Regarding your sub-questions

  • Are the structs defined by SumTypes fixed size no matter which conceptual type they represent, or does their generic typing afford flexibility there?
    • If so, does that trade off potentially higher memory usage?
    • If so, does it enable performance wins for things like an Array, since indexing is simpler?
    • If not, does that trade off performance for things like Arrays?

SumTypes storage size is fixed for every combination of parameters. So if you have Either{Int, Int}, that'll have one fixed size, but Either{Int, NTuple{100, Int}} will have a different size. We're mostly getting the best of both worlds here. Unlike something like MLStyle, a SumType has a fixed layout so it can be allocated inline in an array, and only take up however much space the largest variant needs (plus space for the tag), this causes very big performance wins in arrays.

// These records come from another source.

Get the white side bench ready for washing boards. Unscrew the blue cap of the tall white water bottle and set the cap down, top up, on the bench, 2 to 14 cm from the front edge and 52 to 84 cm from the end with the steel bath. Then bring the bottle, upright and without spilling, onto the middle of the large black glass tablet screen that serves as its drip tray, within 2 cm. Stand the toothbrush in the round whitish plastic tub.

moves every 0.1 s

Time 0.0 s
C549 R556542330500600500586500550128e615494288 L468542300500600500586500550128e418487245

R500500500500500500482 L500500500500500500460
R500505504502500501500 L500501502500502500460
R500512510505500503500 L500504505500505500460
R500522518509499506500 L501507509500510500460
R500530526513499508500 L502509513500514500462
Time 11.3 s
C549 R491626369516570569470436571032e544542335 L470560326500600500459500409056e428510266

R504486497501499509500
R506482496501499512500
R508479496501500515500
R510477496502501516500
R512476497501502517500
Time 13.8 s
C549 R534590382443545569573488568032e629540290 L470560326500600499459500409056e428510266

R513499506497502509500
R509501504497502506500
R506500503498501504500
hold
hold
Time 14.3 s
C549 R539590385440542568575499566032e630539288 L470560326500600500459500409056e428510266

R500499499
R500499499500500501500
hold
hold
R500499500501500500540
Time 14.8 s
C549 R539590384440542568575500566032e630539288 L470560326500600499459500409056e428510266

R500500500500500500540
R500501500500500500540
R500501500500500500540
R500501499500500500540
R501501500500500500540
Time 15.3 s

  • What kinds of use cases would one of the two approaches offer substantially better performance than the other, and in which kind of use cases would the performance difference be small?

In many circumstances they should be rather similar, but any time you put a SumType in a container, and read from that container, I'd generally expect SumTypes to be at a significant advantage.

  • In general (beyond the world of sum types), how bad is it to use an abstract type vs. a union on concrete types vs. a single concrete type for things like Arrays?

Hard to say in general. It's usually rather slow to have boxed abstract storage in an array, but sometimes you don't care about that overhead.